I want them to find a Nazi and stop them from expressing their hateful views on Twitter.
They can't.
They can't.
That's foolish.
No, sorry. Are you a Nazi? Yes. They can't. They can't. That's foolish. No, sorry.
The notion that they could... Are you a Nazi? Yes. Goodbye! Done! Here's why they can't... You know why I know they can't? Because they're trying and they're failing over and over.
They cannot tell the difference between hate speech and reporting on hate speech.
And so accounts get taken down and suspended when they're doing perfectly lawful things.
One of the reasons why this is so important that we demand better from Facebook, from Twitter, from Reddit,
is that the reason why we're seeing so many more Nazis now is because these platforms have allowed them to organize.
There was a reason why the Klan was on the decline 20 years ago.
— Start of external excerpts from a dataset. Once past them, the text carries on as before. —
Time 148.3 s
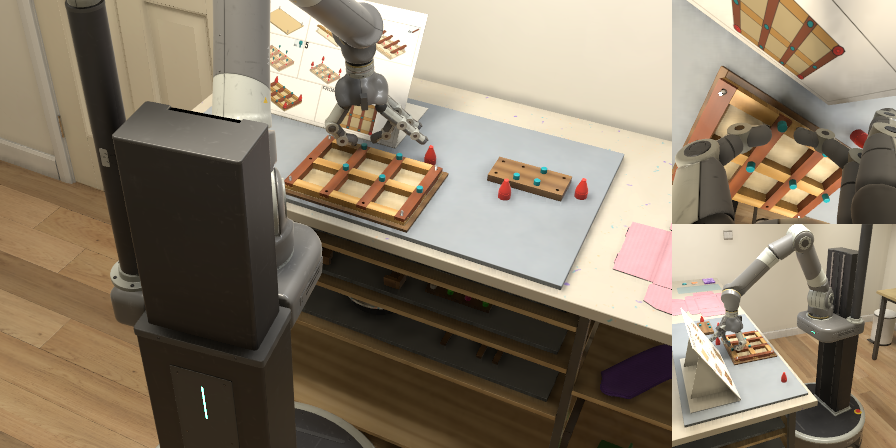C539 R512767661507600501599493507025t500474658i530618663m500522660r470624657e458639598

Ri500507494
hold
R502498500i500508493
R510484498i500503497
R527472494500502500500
Because wearing a hood and going out to meet your friends in the middle of a field like
Brandenburg did wasn't really how the modern society was going but then Twitter and Facebook and these sites and Reddit came along and now they
have a way to talk and talk to each other and realize that no I actually hate black people too. Oh, so do I?
Yeah, let's hang out. No screw these people
There's no there's no constitutional reason why Twitter should allow them to exist, or
Facebook or whatever. There's no business reason why Twitter or Facebook or whatever
should allow these people to exist. Get them the F out.
You know, one of the things I think about is, one of the things we heard in the wake
of Charlottesville was that a lot of these folks got radicalized online. So why would
the prospect of them getting radicalized online, what would balance that out in terms of the
failure that these sites are doing?
I'm curious to hear you talk more about that.
Okay, so a couple things.
I do just want to respond to this real quick.
Sure.
My view is if white supremacists and Klansmen
and Nazis are organizing,
I way prefer they were doing it out in public
where I can see them and I can challenge them
and I can respond to them.
And law enforcement will say the exact same thing.
People who fight terrorism say it's much better
for the people just speaking publicly,
for the radicals to be radicalizing where you can see them.
They're gonna organize anyway, okay?
So would you rather do it,
they do it in secret or in the open?
I would rather the open.
I would rather them do it in secret.
I would actually rather them go and find
and make their own Nazi website, right?
Make their own Nazi thing, right?
So that whenever I get Ken to agree with me,
whenever the government is ready to stop these people,
they will have all pre-registered.
They would have all said, hey, look at us.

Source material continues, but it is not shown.